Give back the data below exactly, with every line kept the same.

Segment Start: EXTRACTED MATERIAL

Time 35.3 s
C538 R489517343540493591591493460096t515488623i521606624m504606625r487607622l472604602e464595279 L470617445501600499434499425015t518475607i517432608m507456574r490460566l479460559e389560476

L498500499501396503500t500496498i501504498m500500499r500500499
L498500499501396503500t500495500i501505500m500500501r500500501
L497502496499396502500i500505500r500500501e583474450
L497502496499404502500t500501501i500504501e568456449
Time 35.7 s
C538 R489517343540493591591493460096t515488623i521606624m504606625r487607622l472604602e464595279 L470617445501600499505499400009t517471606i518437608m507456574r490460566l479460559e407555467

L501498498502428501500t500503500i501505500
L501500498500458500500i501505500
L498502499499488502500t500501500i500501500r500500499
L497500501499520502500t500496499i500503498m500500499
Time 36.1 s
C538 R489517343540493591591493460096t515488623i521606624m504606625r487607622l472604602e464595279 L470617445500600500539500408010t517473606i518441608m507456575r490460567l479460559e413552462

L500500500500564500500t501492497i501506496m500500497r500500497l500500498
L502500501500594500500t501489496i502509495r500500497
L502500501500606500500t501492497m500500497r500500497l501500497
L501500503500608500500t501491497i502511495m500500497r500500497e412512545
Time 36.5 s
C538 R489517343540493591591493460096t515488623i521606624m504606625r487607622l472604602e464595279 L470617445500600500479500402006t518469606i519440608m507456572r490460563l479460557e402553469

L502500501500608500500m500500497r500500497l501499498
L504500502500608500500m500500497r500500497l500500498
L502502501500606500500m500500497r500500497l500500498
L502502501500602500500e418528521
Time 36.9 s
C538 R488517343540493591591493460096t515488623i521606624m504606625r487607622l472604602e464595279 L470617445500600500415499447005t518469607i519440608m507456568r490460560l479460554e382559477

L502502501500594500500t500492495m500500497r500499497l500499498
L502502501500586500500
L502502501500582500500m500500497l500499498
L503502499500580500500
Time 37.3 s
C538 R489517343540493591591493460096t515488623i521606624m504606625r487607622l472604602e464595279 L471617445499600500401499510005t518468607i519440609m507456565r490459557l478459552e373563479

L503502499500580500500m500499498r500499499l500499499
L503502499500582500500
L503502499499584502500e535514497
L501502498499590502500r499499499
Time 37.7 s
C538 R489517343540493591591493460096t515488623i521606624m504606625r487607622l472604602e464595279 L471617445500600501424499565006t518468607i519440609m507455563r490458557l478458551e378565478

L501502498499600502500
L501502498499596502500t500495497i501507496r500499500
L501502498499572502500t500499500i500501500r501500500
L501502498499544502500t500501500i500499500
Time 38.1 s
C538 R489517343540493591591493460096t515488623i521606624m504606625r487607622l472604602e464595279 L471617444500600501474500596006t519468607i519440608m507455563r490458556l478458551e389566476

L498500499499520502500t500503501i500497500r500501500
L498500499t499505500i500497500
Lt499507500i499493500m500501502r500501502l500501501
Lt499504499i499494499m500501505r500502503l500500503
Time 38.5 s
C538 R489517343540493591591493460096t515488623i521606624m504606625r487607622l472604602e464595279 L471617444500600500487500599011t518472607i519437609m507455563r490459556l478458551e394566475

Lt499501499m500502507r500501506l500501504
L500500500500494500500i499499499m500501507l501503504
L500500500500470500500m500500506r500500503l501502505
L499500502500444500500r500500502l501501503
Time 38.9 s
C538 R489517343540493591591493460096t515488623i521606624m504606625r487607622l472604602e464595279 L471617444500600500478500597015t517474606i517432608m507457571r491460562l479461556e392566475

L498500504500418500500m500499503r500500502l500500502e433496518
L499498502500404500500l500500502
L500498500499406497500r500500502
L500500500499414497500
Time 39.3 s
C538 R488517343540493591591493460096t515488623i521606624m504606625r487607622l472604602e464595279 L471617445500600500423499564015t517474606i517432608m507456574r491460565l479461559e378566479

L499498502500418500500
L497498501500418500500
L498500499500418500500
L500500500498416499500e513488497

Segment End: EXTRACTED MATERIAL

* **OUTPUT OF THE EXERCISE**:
Time 35.3 s
C538 R489517343540493591591493460096t515488623i521606624m504606625r487607622l472604602e464595279 L470617445501600499434499425015t518475607i517432608m507456574r490460566l479460559e389560476

L498500499501396503500t500496498i501504498m500500499r500500499
L498500499501396503500t500495500i501505500m500500501r500500501
L497502496499396502500i500505500r500500501e583474450
L497502496499404502500t500501501i500504501e568456449
Time 35.7 s
C538 R489517343540493591591493460096t515488623i521606624m504606625r487607622l472604602e464595279 L470617445501600499505499400009t517471606i518437608m507456574r490460566l479460559e407555467

L501498498502428501500t500503500i501505500
L501500498500458500500i501505500
L498502499499488502500t500501500i500501500r500500499
L497500501499520502500t500496499i500503498m500500499
Time 36.1 s
C538 R489517343540493591591493460096t515488623i521606624m504606625r487607622l472604602e464595279 L470617445500600500539500408010t517473606i518441608m507456575r490460567l479460559e413552462

L500500500500564500500t501492497i501506496m500500497r500500497l500500498
L502500501500594500500t501489496i502509495r500500497
L502500501500606500500t501492497m500500497r500500497l501500497
L501500503500608500500t501491497i502511495m500500497r500500497e412512545
Time 36.5 s
C538 R489517343540493591591493460096t515488623i521606624m504606625r487607622l472604602e464595279 L470617445500600500479500402006t518469606i519440608m507456572r490460563l479460557e402553469

L502500501500608500500m500500497r500500497l501499498
L504500502500608500500m500500497r500500497l500500498
L502502501500606500500m500500497r500500497l500500498
L502502501500602500500e418528521
Time 36.9 s
C538 R488517343540493591591493460096t515488623i521606624m504606625r487607622l472604602e464595279 L470617445500600500415499447005t518469607i519440608m507456568r490460560l479460554e382559477

L502502501500594500500t500492495m500500497r500499497l500499498
L502502501500586500500
L502502501500582500500m500500497l500499498
L503502499500580500500
Time 37.3 s
C538 R489517343540493591591493460096t515488623i521606624m504606625r487607622l472604602e464595279 L471617445499600500401499510005t518468607i519440609m507456565r490459557l478459552e373563479

L503502499500580500500m500499498r500499499l500499499
L503502499500582500500
L503502499499584502500e535514497
L501502498499590502500r499499499
Time 37.7 s
C538 R489517343540493591591493460096t515488623i521606624m504606625r487607622l472604602e464595279 L471617445500600501424499565006t518468607i519440609m507455563r490458557l478458551e378565478

L501502498499600502500
L501502498499596502500t500495497i501507496r500499500
L501502498499572502500t500499500i500501500r501500500
L501502498499544502500t500501500i500499500
Time 38.1 s
C538 R489517343540493591591493460096t515488623i521606624m504606625r487607622l472604602e464595279 L471617444500600501474500596006t519468607i519440608m507455563r490458556l478458551e389566476

L498500499499520502500t500503501i500497500r500501500
L498500499t499505500i500497500
Lt499507500i499493500m500501502r500501502l500501501
Lt499504499i499494499m500501505r500502503l500500503
Time 38.5 s
C538 R489517343540493591591493460096t515488623i521606624m504606625r487607622l472604602e464595279 L471617444500600500487500599011t518472607i519437609m507455563r490459556l478458551e394566475

Lt499501499m500502507r500501506l500501504
L500500500500494500500i499499499m500501507l501503504
L500500500500470500500m500500506r500500503l501502505
L499500502500444500500r500500502l501501503
Time 38.9 s
C538 R489517343540493591591493460096t515488623i521606624m504606625r487607622l472604602e464595279 L471617444500600500478500597015t517474606i517432608m507457571r491460562l479461556e392566475

L498500504500418500500m500499503r500500502l500500502e433496518
L499498502500404500500l500500502
L500498500499406497500r500500502
L500500500499414497500
Time 39.3 s
C538 R488517343540493591591493460096t515488623i521606624m504606625r487607622l472604602e464595279 L471617445500600500423499564015t517474606i517432608m507456574r491460565l479461559e378566479

L499498502500418500500
L497498501500418500500
L498500499500418500500
L500500500498416499500e513488497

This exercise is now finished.